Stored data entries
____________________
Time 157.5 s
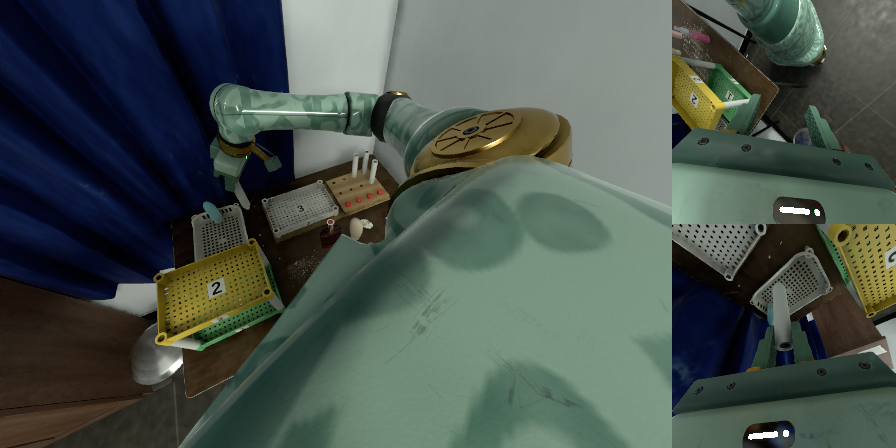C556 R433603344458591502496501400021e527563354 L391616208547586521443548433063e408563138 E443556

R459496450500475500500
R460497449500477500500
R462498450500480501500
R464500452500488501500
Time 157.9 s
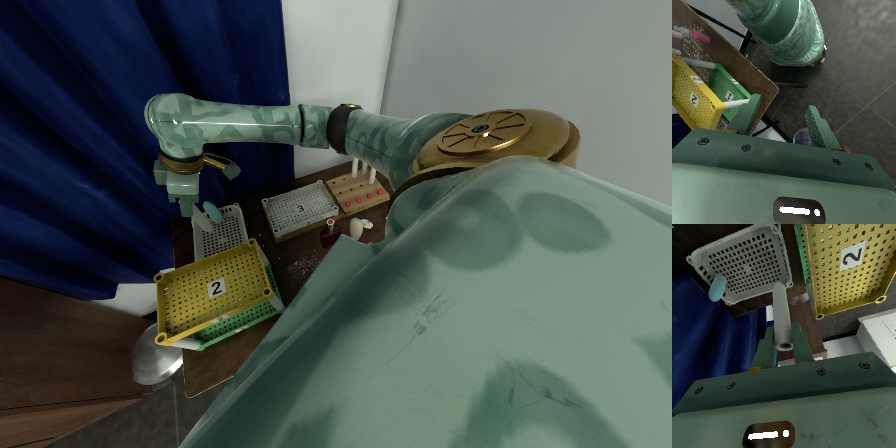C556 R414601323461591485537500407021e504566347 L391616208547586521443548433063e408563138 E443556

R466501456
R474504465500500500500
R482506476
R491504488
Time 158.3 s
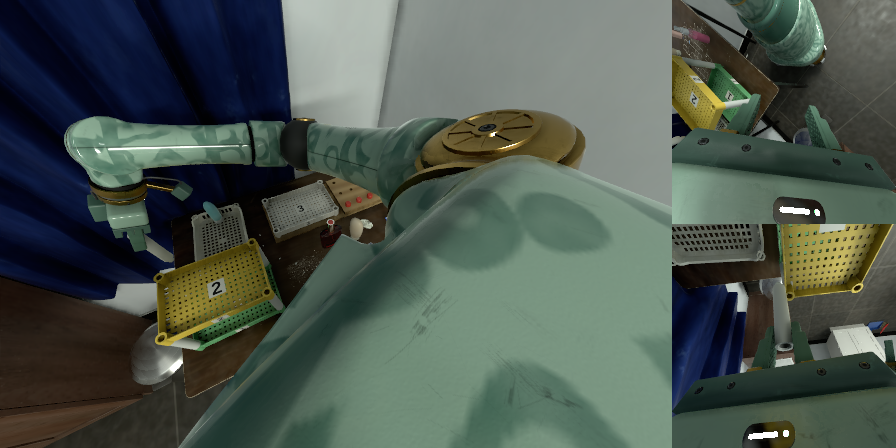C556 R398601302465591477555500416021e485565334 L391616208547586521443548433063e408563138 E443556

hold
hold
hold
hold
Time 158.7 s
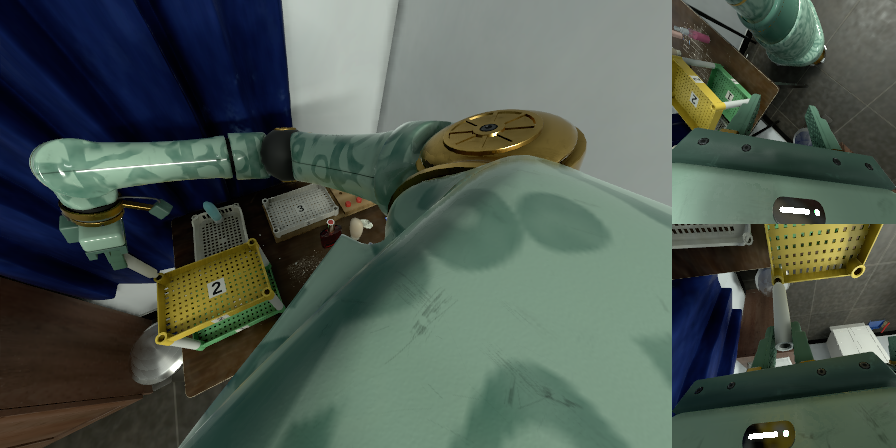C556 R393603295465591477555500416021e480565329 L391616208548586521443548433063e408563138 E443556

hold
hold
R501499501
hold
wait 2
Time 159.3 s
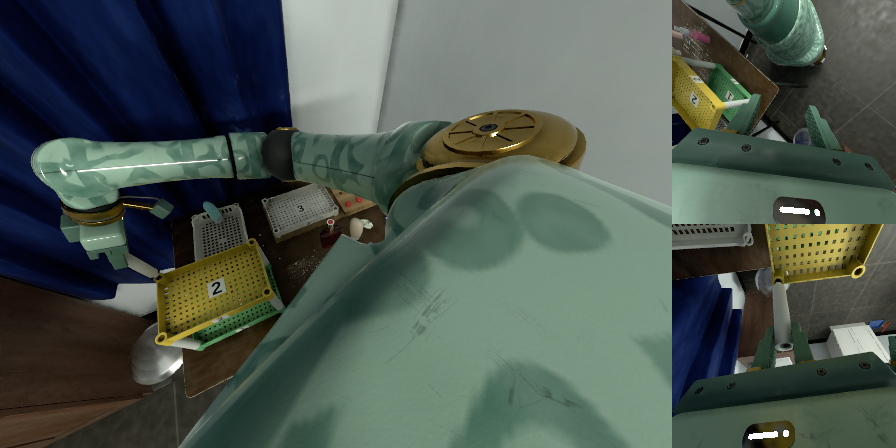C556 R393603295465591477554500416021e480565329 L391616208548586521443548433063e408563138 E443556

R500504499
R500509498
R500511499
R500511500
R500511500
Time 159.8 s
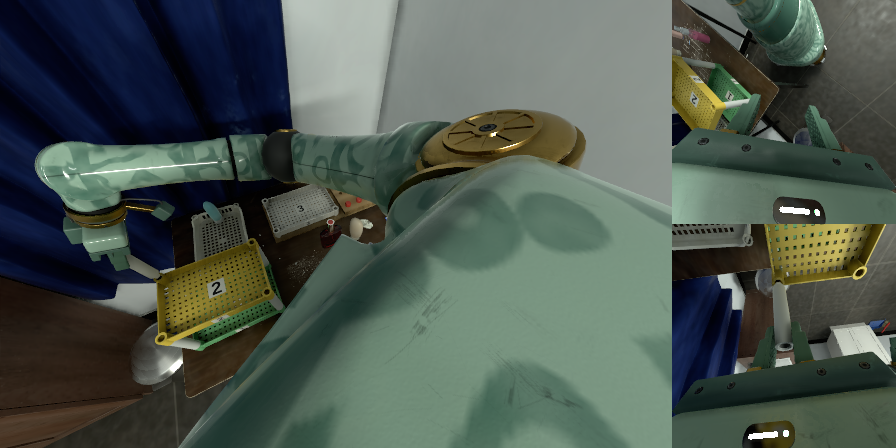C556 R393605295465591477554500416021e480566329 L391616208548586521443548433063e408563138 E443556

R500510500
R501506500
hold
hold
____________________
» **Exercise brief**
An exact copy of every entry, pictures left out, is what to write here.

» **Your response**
Time 157.5 s
C556 R433603344458591502496501400021e527563354 L391616208547586521443548433063e408563138 E443556

R459496450500475500500
R460497449500477500500
R462498450500480501500
R464500452500488501500
Time 157.9 s
C556 R414601323461591485537500407021e504566347 L391616208547586521443548433063e408563138 E443556

R466501456
R474504465500500500500
R482506476
R491504488
Time 158.3 s
C556 R398601302465591477555500416021e485565334 L391616208547586521443548433063e408563138 E443556

hold
hold
hold
hold
Time 158.7 s
C556 R393603295465591477555500416021e480565329 L391616208548586521443548433063e408563138 E443556

hold
hold
R501499501
hold
wait 2
Time 159.3 s
C556 R393603295465591477554500416021e480565329 L391616208548586521443548433063e408563138 E443556

R500504499
R500509498
R500511499
R500511500
R500511500
Time 159.8 s
C556 R393605295465591477554500416021e480566329 L391616208548586521443548433063e408563138 E443556

R500510500
R501506500
hold
hold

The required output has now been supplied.